‘Blood Swept Lands and Seas of Red’ – a tribute to our Great War dead

Published by Freedom Today

TFA cover2 - WW1Some wars are fought to subjugate and oppress, others to redeem and liberate. Some are arise out of vengeance and resentment, others in pursuit of justice and peace. There are conflicts of land and wealth or power and glory. The righteous rhetoric of dictatorship carves into the democratic commonwealth. The principalities of theocracy, plutocracy and oligarchy seem to be perpetually ranged against liberty, justice and the rule of law. In the realm of rationality, there can be no concessions: victory is the goal and virtue the motivation. But their morality is our insanity. Their freedom is our captivity. Give me impotence, and I will show you a slave.

After a century of contentious deliberation in the dusty archives of nations, we still can’t quite agree on the origins, causes, principles or consequences of World War I. We made up our minds long ago about what to believe about good and evil or right and wrong. But even while we’re believing what we believe a thousand others are lining up to contradict us with their belligerent counterfeits. We know that an archduke was assassinated and a complex web of alliances obliged disparate nations to attack their cousins and defend their neighbours. But the recorded treaties of the temporal and political are but one dimension in an enigmatic history of hypothetical what ifs, how abouts and countless unknown unknowns.

What we do know is that 888,246 British military lives were lost between 1914-1918. That is the precise number of ceramic poppies oozing from the Tower of London in a scarlet tide of tribute. Every Briton who died in combat became a noble drop in this ocean of blood. Those who lost an arm or a leg became living heroes. Those whose eyes were melted and faces disfigured with fire; and those who shivered as they were shot at dawn – well, we don’t want to think too deeply, do we? War is an apocalypse of hell, and there’s a warm bed reserved somewhere in eternity for each and every one of its massed victims.

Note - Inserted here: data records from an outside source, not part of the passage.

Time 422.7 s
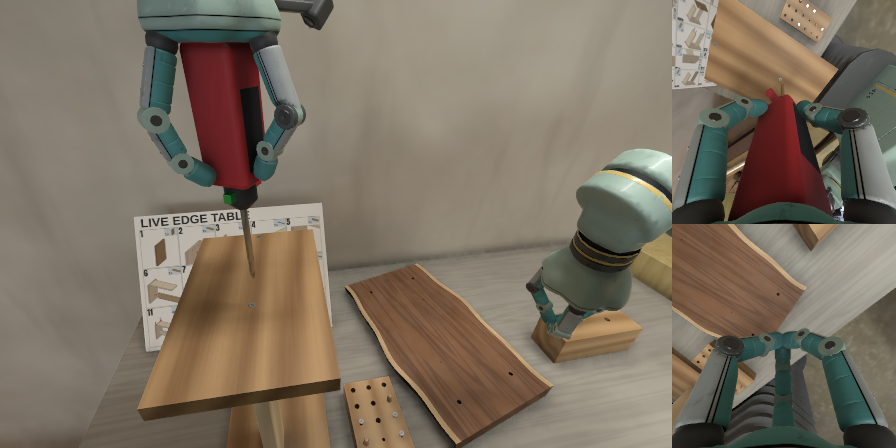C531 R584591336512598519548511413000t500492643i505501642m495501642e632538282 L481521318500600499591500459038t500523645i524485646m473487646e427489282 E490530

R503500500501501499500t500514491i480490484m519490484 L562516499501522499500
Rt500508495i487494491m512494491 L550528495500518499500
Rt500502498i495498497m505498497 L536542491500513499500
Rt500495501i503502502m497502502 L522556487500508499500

As people filed past the sea of red – millions of them – some stared, some meditated; a few choked, and one or two thanked God for the sacrifice that secured our customs, traditions, rights and liberties. At least for another 20 years.

Even after World War II and all the successive wars and rumours of wars, it is clear that we have failed to eliminate the ideological impulse to dominate and eradicate. ‘The war to end all wars’ was nothing of the sort: aggressors still have malignant objectives and defenders have righteous motives. And in the irreconcilably divergent perspectives and mutual exclusions we see the trauma, suffering and bloodshed that is pre-ordained. Whatever the losses or gains; however we reason the moral dichotomies or enforce political agreements, we must never take for granted the liberty and autonomy of national sovereignty.

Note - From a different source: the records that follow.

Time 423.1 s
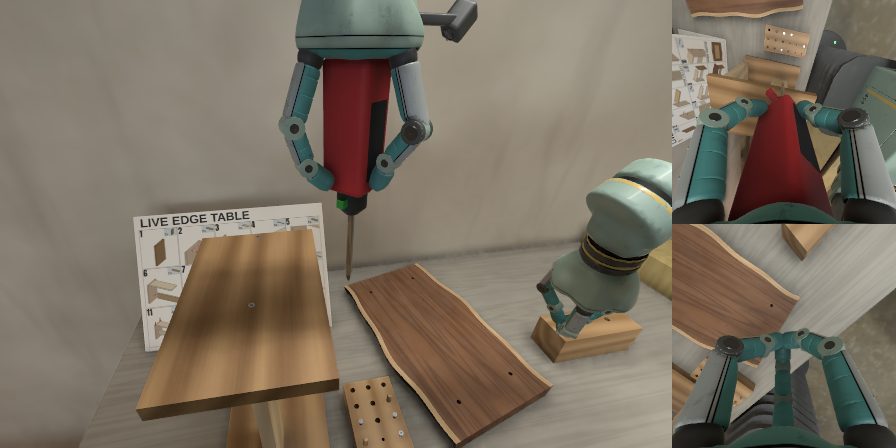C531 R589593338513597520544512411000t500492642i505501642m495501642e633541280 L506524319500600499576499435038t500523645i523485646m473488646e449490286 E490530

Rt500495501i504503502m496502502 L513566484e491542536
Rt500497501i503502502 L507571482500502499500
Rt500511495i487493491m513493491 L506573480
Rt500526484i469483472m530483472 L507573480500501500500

Some carp that World War I was a national tragedy – a whole generation of our brightest and best lie buried somewhere on the long, long trail of trenches from Ypres to the Somme. Lions led by donkeys, they say, left hanging on barbed wire for vacuous notions of nationalism and crass pseudo-patriotism. Don’t believe them. Don’t dignify their cynicism or prettify their pessimism with a second thought. Just be silent and perfectly still. If you didn’t visit the reverent poppies, take the time to study an image of their witness. And give thanks that that each and every one of them gave all their yesterdays so that we might have today, and our children and grandchildren revel in a thousand tomorrows. God willing.